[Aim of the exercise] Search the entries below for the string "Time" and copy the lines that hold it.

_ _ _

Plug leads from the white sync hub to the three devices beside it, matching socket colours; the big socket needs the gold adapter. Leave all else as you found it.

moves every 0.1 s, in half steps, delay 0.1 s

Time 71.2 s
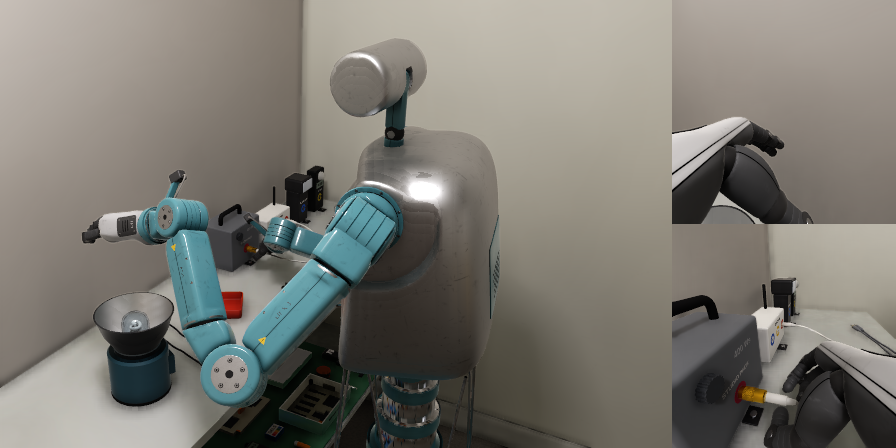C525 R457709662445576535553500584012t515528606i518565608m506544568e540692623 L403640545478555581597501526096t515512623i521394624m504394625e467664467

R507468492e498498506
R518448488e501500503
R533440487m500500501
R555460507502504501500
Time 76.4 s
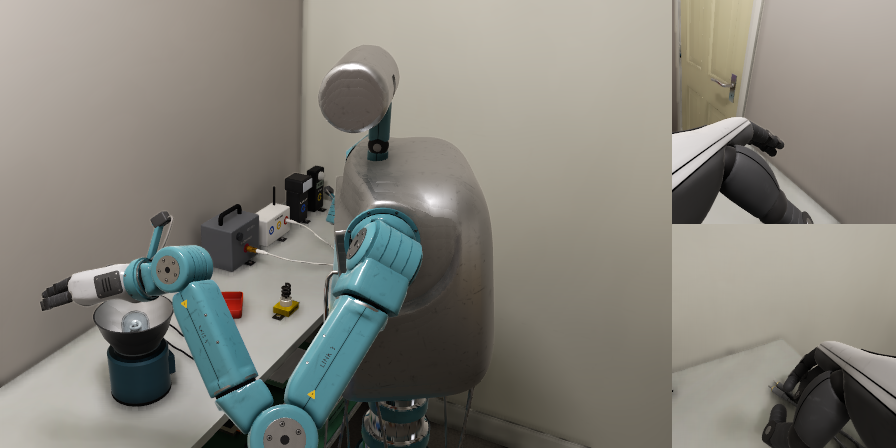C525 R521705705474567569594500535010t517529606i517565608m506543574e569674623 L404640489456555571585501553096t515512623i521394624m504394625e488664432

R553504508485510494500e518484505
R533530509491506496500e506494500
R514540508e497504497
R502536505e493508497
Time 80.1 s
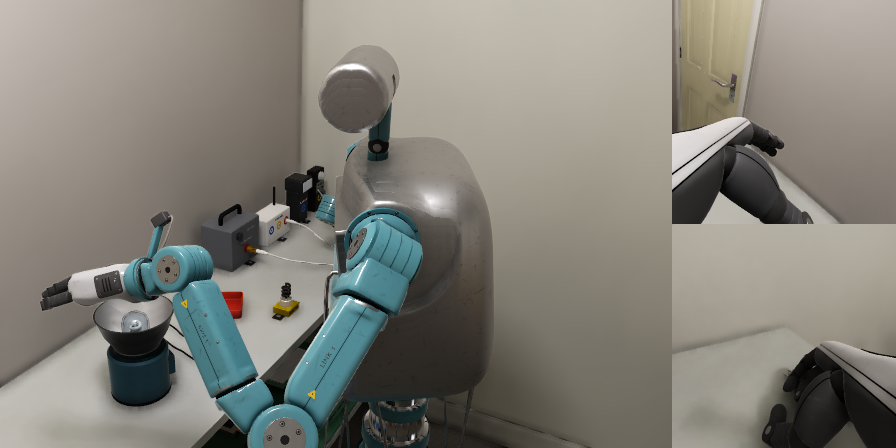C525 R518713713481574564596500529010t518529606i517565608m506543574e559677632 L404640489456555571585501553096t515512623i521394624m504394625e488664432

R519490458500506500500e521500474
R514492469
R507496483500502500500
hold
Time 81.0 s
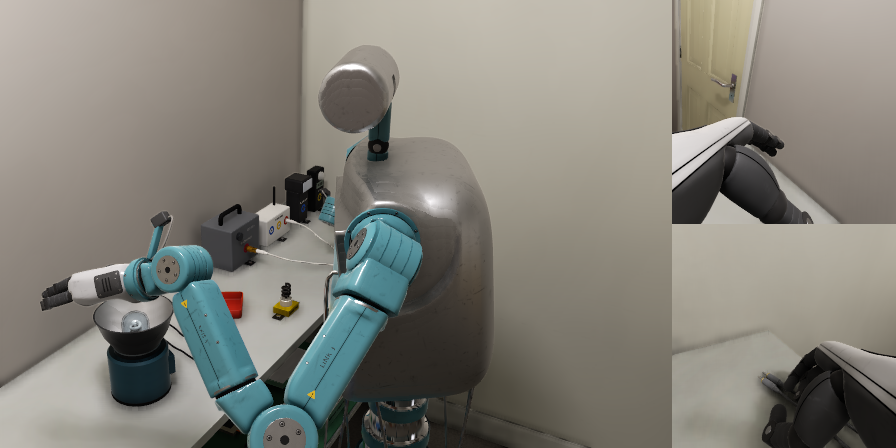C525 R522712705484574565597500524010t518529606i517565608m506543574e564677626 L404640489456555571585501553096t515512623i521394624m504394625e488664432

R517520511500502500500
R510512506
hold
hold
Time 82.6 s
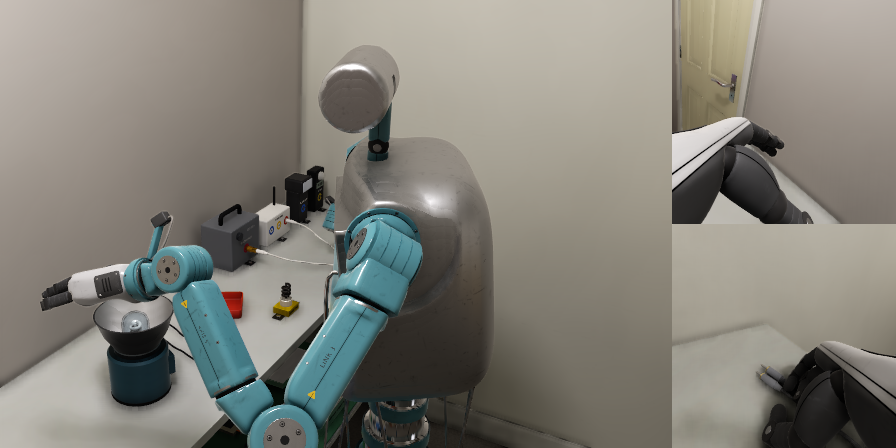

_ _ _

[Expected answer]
Time 71.2 s
Time 76.4 s
Time 80.1 s
Time 81.0 s
Time 82.6 s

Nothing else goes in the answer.